トップ賞があるから、麻雀は1位をとらないと、あんまり点数にならないんですね。

他にも派生した点数のやり取りはある。メジャーなところで「順位ウマ」と呼ばれる方式じゃな。

これは最後の着順が点数に反映される。
1位+10000点 2位+5000点 3位-5000点 4位-10000 
という具合じゃな。1位になれなくとも、少しでも上の順位を狙うことで点数が増えたりする。最後の最後まで少しでも良い結果を狙うんじゃよ。

他にも様々な点数の加算があるが、多くは「1位の人はもっと点数が増えるように/4位の人がもっと点数が減るように」みたいな感じのものが多い気がする。儲かってるやつはもっと儲かるし、沈んだ人はさらに沈むようなシステムじゃな。順位ウマとかも、こういう考え方じゃし。

100点単位はどうするの? 終わった時に23100点だったりしたら?

それはルールや取り決めによるんじゃな。「四捨五入」「五捨六入」ってケースもあれば、「切り上げ」「切り捨て」もあるし、「マイナス時は切り上げ、プラス時は切り捨て」とかもある。細かい部分なんであんまり気にしないでいいかもしれん。それよりも「オカ」「順位ウマ」といったものがあるかどうかは確認しておくれ。

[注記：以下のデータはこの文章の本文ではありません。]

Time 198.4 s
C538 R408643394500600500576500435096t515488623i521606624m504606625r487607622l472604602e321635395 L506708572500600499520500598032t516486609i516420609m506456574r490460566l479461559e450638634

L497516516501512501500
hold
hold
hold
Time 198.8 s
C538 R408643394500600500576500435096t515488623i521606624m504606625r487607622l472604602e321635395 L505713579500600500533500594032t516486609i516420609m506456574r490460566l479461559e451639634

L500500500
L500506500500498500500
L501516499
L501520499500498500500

今回紹介したのは基本的なもんじゃが、これさえ覚えておけばどんなルールにも対応できるじゃろう。

それからネットマージャンで始める人に点数について補足しておこう。多くのネットマージャンでは「段位」「ポイント」「仮想マネー」「R(レート)」などを競っていると思う。

ポイント貯めると称号がもらえたりするのよねー

このポイントが「完全順位戦」に基づいているケースが多く、点数が関係ない場合があるんじゃな。つまりそのゲームで何位になったかを見ているだけで、持ち点数がいくらかは関係ない場合がある。

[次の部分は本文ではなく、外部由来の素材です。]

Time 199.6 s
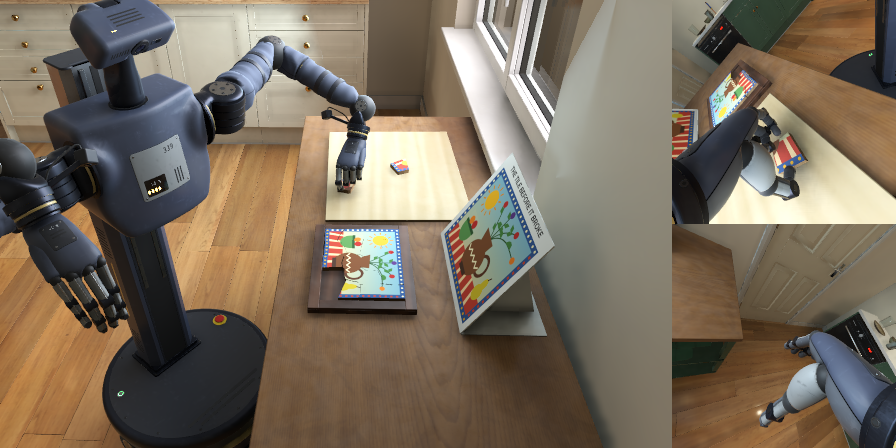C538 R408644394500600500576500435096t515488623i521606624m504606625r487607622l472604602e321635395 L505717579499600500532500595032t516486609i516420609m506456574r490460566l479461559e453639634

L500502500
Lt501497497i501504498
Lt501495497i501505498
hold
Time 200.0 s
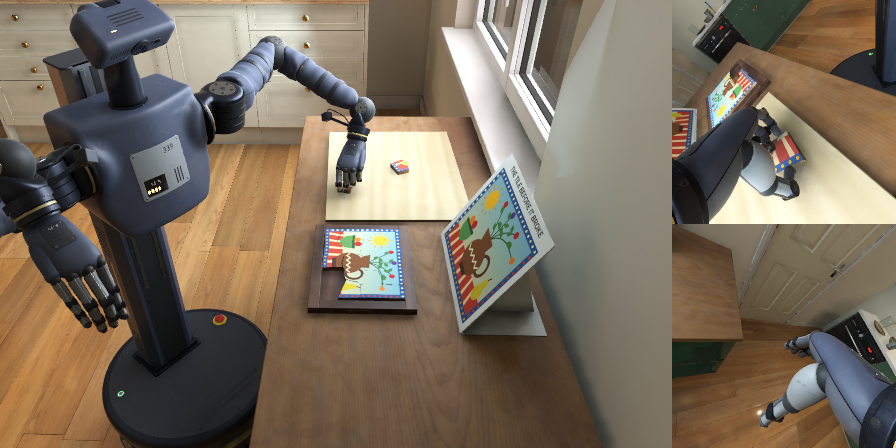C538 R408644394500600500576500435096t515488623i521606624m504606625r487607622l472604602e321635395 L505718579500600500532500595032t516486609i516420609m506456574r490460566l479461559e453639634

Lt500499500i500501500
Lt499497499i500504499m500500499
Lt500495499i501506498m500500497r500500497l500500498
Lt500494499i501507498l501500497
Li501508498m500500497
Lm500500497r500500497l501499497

つまり90000点ぐらい持った大勝利の1位も、31000点で勝った僅差の勝利の1位も、扱いは一緒になるってことか?

そういうケースもあるという感じで、ルールの確認をしてほしい。持ち点数が「R」の変動に影響を与えるサイトもあるみたいじゃし。影響を与えないならば、無理に最終局面でリスクをおかして大勝ちを狙いにいく必要がなくなるんじゃな。1位は1位で一緒じゃし。そういったことも覚えておいておくれ。